Presenter: Ziyou Wang, King's College London
Abstract: We are focusing on density estimation of spatial data. Public Use Microdata Sample (PUMS) provides a representative sample of the US population. It contains various information on various factors such as demographics, socio-economic indicators, housing, and employment, making it a valuable resource for understanding population dynamics and informing policy decisions. PUMS data have complex and non- standard distributions. Their complexity makes them suitable for Bayesian non-parametric methods of density estimation.

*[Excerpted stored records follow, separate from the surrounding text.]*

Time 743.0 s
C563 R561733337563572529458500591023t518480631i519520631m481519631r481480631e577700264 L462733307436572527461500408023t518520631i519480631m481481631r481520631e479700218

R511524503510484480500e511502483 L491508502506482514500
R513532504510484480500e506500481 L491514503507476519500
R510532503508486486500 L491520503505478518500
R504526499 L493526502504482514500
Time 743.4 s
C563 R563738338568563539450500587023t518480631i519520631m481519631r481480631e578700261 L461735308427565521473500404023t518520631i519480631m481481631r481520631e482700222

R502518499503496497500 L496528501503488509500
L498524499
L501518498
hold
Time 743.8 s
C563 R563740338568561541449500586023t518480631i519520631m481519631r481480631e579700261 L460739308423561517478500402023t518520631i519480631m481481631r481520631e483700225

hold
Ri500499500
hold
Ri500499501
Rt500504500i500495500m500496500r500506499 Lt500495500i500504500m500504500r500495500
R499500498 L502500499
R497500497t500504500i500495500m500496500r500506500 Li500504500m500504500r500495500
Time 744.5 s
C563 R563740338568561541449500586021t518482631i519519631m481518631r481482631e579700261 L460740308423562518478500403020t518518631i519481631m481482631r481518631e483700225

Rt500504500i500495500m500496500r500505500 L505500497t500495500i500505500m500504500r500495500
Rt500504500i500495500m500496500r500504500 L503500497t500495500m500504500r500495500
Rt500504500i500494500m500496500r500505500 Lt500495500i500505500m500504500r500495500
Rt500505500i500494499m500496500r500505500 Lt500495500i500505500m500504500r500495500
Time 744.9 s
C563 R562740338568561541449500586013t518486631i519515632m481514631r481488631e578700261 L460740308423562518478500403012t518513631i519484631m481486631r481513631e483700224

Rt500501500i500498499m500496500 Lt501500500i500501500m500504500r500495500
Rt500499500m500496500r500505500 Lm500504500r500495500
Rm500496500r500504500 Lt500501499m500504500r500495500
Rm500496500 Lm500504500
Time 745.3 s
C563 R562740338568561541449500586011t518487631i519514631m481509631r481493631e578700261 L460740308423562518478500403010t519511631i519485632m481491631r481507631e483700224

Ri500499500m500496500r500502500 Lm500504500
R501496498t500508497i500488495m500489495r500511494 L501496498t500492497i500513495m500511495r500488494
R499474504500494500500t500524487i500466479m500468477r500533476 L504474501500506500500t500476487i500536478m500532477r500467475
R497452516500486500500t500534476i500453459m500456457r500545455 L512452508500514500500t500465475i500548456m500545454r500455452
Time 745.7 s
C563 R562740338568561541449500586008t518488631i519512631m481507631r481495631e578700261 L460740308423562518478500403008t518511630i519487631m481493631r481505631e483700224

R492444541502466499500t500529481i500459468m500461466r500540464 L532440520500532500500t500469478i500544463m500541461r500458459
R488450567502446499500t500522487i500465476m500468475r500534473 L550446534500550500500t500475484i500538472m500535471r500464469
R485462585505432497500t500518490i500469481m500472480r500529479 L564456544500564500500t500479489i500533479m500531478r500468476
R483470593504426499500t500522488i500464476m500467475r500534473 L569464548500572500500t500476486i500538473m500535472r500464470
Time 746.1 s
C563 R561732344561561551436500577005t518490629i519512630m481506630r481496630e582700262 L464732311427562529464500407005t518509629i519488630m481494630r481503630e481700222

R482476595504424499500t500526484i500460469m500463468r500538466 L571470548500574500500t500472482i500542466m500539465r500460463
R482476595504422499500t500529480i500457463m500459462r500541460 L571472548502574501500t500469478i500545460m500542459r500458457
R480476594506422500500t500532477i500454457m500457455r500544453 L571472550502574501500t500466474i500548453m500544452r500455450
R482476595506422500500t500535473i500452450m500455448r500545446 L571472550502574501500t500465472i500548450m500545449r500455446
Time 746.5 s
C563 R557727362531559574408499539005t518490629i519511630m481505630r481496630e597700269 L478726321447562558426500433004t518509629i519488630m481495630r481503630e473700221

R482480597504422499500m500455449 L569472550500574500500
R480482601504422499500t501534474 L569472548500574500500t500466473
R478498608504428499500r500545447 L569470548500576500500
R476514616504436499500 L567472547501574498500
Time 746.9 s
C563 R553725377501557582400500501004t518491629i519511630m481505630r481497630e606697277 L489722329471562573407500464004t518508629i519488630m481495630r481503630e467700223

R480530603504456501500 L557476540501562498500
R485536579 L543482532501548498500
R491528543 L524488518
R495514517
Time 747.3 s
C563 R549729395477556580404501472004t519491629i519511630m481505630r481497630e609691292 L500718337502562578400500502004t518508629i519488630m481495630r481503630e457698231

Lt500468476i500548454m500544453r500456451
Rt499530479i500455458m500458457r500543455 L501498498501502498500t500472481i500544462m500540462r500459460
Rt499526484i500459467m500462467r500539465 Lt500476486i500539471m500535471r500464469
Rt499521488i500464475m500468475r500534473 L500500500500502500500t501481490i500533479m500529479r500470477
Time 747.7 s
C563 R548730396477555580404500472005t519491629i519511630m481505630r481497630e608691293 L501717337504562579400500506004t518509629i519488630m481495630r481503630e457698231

In this study, we will build on the work of Beraha and Griffin (2023) on normalised latent measure factor models. Beraha and Griffin proposed a methodology that incorporates dependent normalized random measures and a prior distribution for a collection of discrete random measures. In their paper they focused on estimating the density of personal incomes for the PUMS classifications of the state of California. We are going to extend their work by looking at how personal income is distributed in the other US states and by considering multiple discrete value covariates, aiming to gain valuable insights into the spatial density and distribution of various characteristics within the PUMS data. Our Bayesian nonparametric approach aims to uncover spatial dependence in the PUMS data across all states.